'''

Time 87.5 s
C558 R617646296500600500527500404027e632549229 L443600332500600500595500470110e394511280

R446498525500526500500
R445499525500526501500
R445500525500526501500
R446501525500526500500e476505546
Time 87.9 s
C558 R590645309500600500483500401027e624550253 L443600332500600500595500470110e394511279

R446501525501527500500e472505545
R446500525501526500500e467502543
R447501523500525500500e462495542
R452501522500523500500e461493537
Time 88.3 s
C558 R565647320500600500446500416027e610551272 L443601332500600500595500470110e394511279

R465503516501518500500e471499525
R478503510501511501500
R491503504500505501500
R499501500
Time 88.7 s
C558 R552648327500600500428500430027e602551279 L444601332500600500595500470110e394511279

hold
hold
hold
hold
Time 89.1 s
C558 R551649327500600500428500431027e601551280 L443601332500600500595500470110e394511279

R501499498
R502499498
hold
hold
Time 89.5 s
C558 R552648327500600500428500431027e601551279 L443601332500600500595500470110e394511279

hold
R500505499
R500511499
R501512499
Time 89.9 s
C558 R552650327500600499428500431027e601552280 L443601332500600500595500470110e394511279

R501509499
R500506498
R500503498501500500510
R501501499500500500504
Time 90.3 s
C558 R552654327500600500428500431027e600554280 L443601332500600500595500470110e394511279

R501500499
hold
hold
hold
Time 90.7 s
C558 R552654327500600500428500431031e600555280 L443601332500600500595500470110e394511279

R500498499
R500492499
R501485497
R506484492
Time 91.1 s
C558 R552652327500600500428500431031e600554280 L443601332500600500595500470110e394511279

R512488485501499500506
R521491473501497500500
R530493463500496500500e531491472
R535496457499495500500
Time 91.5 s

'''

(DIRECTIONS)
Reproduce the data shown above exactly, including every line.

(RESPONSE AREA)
Time 87.5 s
C558 R617646296500600500527500404027e632549229 L443600332500600500595500470110e394511280

R446498525500526500500
R445499525500526501500
R445500525500526501500
R446501525500526500500e476505546
Time 87.9 s
C558 R590645309500600500483500401027e624550253 L443600332500600500595500470110e394511279

R446501525501527500500e472505545
R446500525501526500500e467502543
R447501523500525500500e462495542
R452501522500523500500e461493537
Time 88.3 s
C558 R565647320500600500446500416027e610551272 L443601332500600500595500470110e394511279

R465503516501518500500e471499525
R478503510501511501500
R491503504500505501500
R499501500
Time 88.7 s
C558 R552648327500600500428500430027e602551279 L444601332500600500595500470110e394511279

hold
hold
hold
hold
Time 89.1 s
C558 R551649327500600500428500431027e601551280 L443601332500600500595500470110e394511279

R501499498
R502499498
hold
hold
Time 89.5 s
C558 R552648327500600500428500431027e601551279 L443601332500600500595500470110e394511279

hold
R500505499
R500511499
R501512499
Time 89.9 s
C558 R552650327500600499428500431027e601552280 L443601332500600500595500470110e394511279

R501509499
R500506498
R500503498501500500510
R501501499500500500504
Time 90.3 s
C558 R552654327500600500428500431027e600554280 L443601332500600500595500470110e394511279

R501500499
hold
hold
hold
Time 90.7 s
C558 R552654327500600500428500431031e600555280 L443601332500600500595500470110e394511279

R500498499
R500492499
R501485497
R506484492
Time 91.1 s
C558 R552652327500600500428500431031e600554280 L443601332500600500595500470110e394511279

R512488485501499500506
R521491473501497500500
R530493463500496500500e531491472
R535496457499495500500
Time 91.5 s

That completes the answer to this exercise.